If you would fill up a rotating cylinder with sticks and spin it down the stick would press against each other crushing to a smaller lenght. A measuring rope with a small pull to accept loose rope would reel in. A non-rigid body slowing down would spit-out material in bursts that might come resemble volcanoes.
Saying that a moving ladder “fits” means that the start of the ladder is in the garage at the same time that the end of the ladder is. If the ladder is moving and contracted because of relativity, these two events are not simultaneous in all reference frames. Thus, you cannot definitely say that the moving ladder fits—whether it fits depends on your reference frame. (In another reference frame you would see the ladder longer than the garage, but you would also see the start of the ladder pass out of the garage before the end of the ladder passes into it.)

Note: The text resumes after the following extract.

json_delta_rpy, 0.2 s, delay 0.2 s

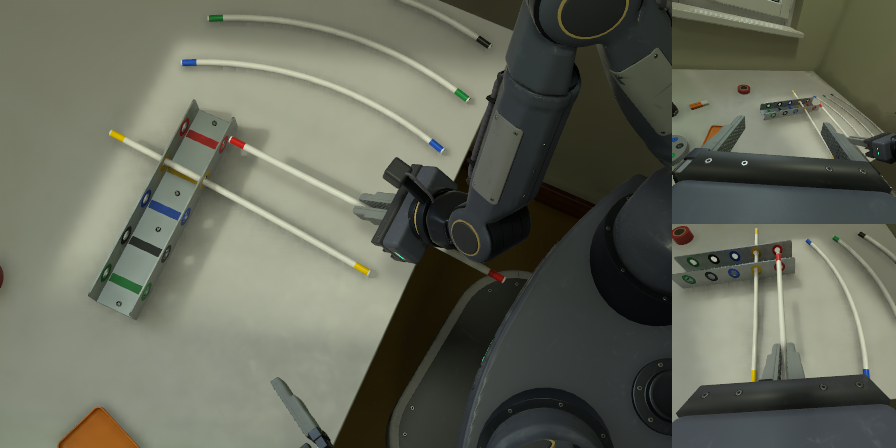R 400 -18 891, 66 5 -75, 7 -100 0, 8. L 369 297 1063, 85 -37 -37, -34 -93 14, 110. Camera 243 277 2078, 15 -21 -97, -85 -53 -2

Why have that definition of “fit”? I could eqaully well say that fitting means that there is a reference frame that has a time where the ladder is completely inside.

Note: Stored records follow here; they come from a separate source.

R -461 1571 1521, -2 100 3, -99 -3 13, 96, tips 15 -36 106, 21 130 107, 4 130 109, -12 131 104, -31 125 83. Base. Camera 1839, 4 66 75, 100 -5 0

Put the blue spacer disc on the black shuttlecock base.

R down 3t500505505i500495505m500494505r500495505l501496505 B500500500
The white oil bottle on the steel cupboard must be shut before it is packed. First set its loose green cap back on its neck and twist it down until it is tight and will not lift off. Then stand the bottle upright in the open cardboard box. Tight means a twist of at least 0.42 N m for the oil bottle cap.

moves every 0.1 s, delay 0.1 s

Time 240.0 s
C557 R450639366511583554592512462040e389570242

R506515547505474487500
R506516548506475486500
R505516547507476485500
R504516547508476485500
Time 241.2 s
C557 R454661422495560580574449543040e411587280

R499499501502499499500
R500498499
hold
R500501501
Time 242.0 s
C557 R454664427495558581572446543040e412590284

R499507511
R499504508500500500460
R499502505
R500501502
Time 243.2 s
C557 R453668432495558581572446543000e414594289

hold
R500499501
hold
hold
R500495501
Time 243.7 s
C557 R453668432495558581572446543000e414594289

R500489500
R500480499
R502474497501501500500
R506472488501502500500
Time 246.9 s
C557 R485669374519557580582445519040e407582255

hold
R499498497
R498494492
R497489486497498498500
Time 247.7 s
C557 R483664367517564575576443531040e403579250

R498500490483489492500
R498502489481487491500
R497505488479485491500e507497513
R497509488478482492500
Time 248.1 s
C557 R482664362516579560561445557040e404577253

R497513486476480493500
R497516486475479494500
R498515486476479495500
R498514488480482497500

If you had the carage loop back so that the end would be glued to the start you could still spin the ladder inside it. From the point of the ladder it would appear to need to pass the garage multiple times to oene fit ladder lenght but from the outside it would appear as if the ladder fits within one loop completely. With either perspective the one garage space enough to contain the ladder without collisions. In this way it most definetly fits. Usually garages are thought to be space-limited but not time limited. Thus the eating of the time-dimension is a perfectly valid way of staying within the spatial limits.
edit: actually there is a godo reazson to priviledge the rest frame oft he garage as the one that count as ragardst to fitting as then all of the fitting happens within its space and time.

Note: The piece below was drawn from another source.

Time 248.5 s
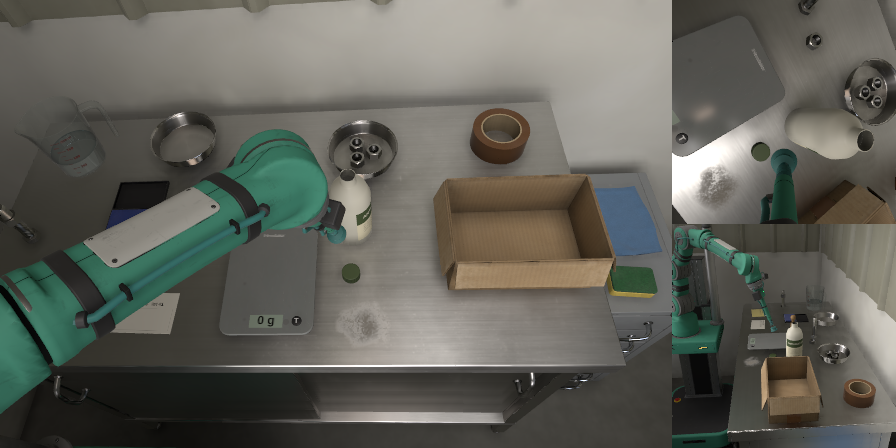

Why have that definition of “fit”? I could eqaully well say that fitting means that there is a reference frame that has a time where the ladder is completely inside.
In that case, the ladder fits.
From the point of the ladder
Each rung of the ladder has a distinct reference frame. “From the point of the ladder” is meaningless.
If the ladder point of view is ildefined so is the garage point of view as the front and back of the garage have distinct reference frames. Any inertial reference frame is equally good. The ladder is not accelerating thus inertial. In the sense that we can talk of any frame as more than a single event or world line the ladder frame is perfectly good.
In the normal example, where the ladder is straight and moving forward, it has only one reference frame. Strictly speaking, each rung has a different reference frame, but they differ only by translation.
From what I understand, you modified it to a circular ladder spinning in a circular garage. In this case, each rung is moving in a different direction, and therefore at a different velocity. Thus, each rung has its own reference frame.
ah, I meant to glue the end and start together without curved shape/motion. But I guess that is physically unrealisable and potentially more distracting than explanatory.
Actually that’s not a big deal. Technically you need general relativity to do that, but it’s just a quotient space on special relativity. In any case, it works out exactly the same as an infinite series of ladders and garages.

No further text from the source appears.